Duncan Hunter's Personal Science Project
by Mary
Rep. Duncan Hunter found an experimental airplane that he thought might work and forced the Pentagon to spend millions on it over 20 years and long after the Pentagon said it would never work. (emphasis mine)
In 1990, the Defense Advanced Research Projects Agency, or DARPA, issued a scathing report on the DP-2. DARPA found that the jet had poor stability and serious safety issues. Among other things, the jet's engines created dust storms that could erode visibility; its long-range fueling system was “unadvisable”; and its stealth capabilities – which Hunter cited as a major reason for supporting the project – made it only “marginally more survivable” than other aircraft.
As a result, DARPA decided to stop testing the aircraft, declining to use the $15 million that Congress had allocated at the time. But Hunter told The San Diego Union-Tribune yesterday that he disagreed with DARPA's rationale.
“If you look at DARPA in an objective way, it's for advanced research, and that means that it's looking at a whole bunch of projects that may not work,” Hunter said.
When the Pentagon balked, Hunter and Duke Cunningham wrote Dick Cheney, at that time, the Secretary of Defense, to get him to order the Pentagon to continue testing it, and he obliged.
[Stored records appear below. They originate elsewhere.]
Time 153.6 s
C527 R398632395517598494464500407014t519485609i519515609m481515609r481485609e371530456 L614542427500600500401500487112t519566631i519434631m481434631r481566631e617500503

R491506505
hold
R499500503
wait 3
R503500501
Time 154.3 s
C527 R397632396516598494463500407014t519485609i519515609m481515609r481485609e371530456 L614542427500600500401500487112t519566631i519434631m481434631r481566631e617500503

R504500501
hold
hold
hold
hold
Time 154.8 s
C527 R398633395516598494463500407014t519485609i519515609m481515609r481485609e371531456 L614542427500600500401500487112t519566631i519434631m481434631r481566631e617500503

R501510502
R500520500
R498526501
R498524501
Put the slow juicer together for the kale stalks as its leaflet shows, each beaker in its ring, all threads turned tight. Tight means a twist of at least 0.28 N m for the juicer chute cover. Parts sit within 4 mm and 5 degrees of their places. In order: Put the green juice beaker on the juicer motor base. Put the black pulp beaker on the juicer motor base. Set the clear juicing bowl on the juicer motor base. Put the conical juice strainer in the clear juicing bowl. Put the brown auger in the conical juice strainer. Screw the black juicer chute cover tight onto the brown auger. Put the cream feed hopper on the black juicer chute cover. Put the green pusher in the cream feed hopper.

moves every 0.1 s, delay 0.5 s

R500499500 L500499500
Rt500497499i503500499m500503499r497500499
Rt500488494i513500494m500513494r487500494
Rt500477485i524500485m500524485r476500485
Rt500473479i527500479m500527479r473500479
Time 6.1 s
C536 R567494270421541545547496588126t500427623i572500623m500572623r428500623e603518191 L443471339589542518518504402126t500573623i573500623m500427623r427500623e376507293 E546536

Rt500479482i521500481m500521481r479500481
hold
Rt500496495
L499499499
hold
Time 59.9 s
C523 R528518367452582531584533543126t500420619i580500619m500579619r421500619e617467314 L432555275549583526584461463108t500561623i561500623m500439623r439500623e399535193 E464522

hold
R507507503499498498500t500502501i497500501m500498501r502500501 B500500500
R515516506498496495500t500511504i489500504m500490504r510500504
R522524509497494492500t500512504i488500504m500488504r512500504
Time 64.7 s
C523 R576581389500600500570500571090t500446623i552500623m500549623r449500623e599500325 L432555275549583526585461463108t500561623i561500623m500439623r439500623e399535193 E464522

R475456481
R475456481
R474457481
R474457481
Hunter's other partner in this shakedown was Christopher Cox, at that time a congressman and now the head of the SEC. Cox now says that once the Pentagon decided that the airplane couldn't work, the funding should have been halted. Now he tells us.
And who is it that thinks the Defense Department needs more money? How much coverage for armored trucks could have been funded if Hunter's little science project hadn't been squandering millions year after year after year?
Laura Rozen asks the right question: who doesn't think that DuPont, the defense contractor that was the beneficiary of Hunter's largess, didn't have other ways to compensate for Hunter's efforts?